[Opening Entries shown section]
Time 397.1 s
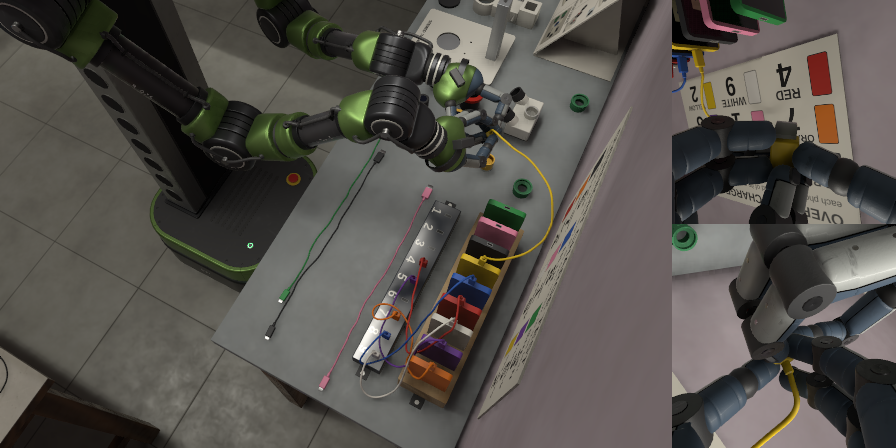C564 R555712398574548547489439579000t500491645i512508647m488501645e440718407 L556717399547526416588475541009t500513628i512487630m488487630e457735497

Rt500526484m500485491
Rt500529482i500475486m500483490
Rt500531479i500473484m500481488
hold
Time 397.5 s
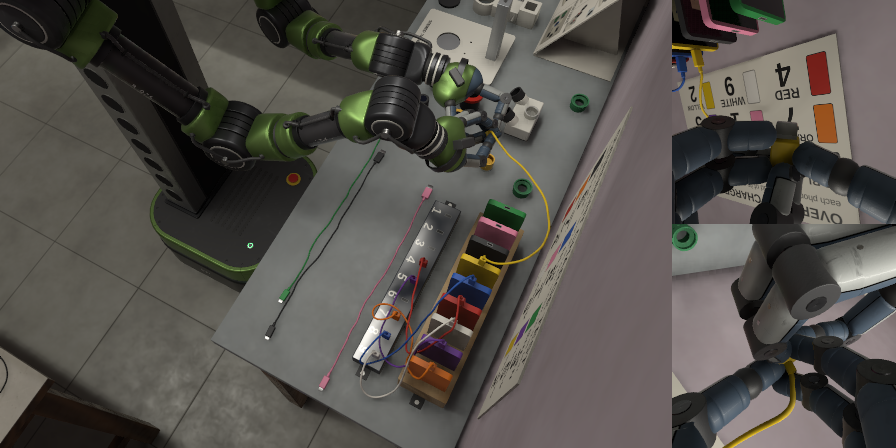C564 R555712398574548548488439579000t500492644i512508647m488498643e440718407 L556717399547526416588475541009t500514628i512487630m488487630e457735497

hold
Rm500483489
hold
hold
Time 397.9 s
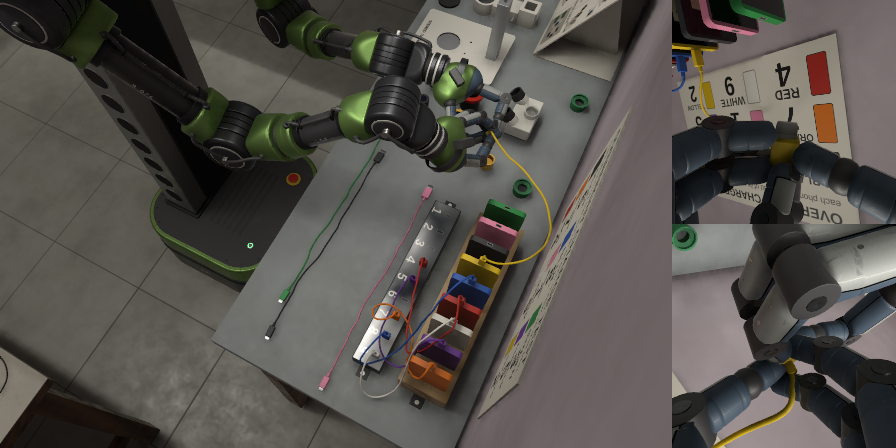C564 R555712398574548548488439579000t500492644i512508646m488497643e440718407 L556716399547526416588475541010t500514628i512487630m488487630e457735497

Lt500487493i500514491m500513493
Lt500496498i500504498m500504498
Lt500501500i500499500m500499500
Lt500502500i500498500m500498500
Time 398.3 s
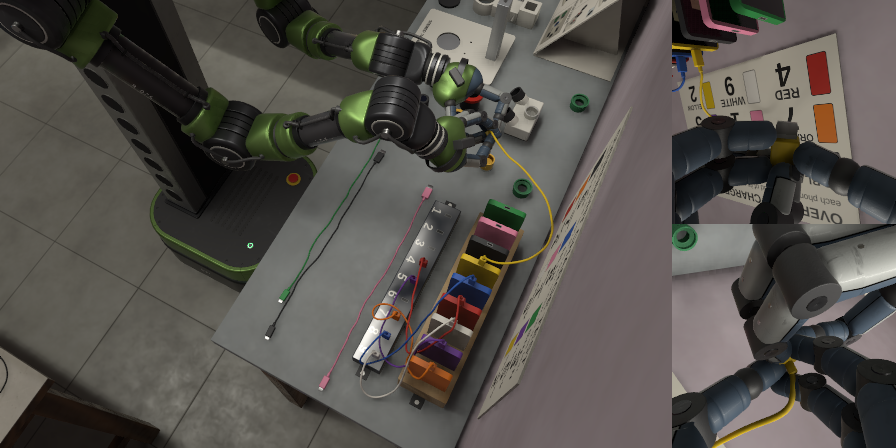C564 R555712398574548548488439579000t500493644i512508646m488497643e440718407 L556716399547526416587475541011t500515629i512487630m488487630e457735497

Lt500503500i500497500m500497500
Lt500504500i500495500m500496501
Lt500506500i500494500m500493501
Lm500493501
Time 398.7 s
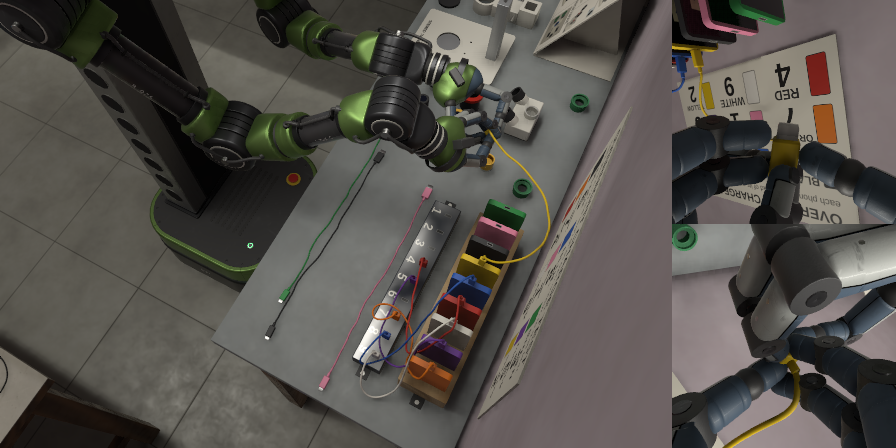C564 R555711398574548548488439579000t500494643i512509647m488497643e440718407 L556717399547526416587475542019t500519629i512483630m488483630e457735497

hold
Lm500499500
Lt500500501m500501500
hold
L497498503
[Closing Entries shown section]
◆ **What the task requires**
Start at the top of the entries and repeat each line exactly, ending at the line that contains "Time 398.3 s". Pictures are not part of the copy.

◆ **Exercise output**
Time 397.1 s
C564 R555712398574548547489439579000t500491645i512508647m488501645e440718407 L556717399547526416588475541009t500513628i512487630m488487630e457735497

Rt500526484m500485491
Rt500529482i500475486m500483490
Rt500531479i500473484m500481488
hold
Time 397.5 s
C564 R555712398574548548488439579000t500492644i512508647m488498643e440718407 L556717399547526416588475541009t500514628i512487630m488487630e457735497

hold
Rm500483489
hold
hold
Time 397.9 s
C564 R555712398574548548488439579000t500492644i512508646m488497643e440718407 L556716399547526416588475541010t500514628i512487630m488487630e457735497

Lt500487493i500514491m500513493
Lt500496498i500504498m500504498
Lt500501500i500499500m500499500
Lt500502500i500498500m500498500
Time 398.3 s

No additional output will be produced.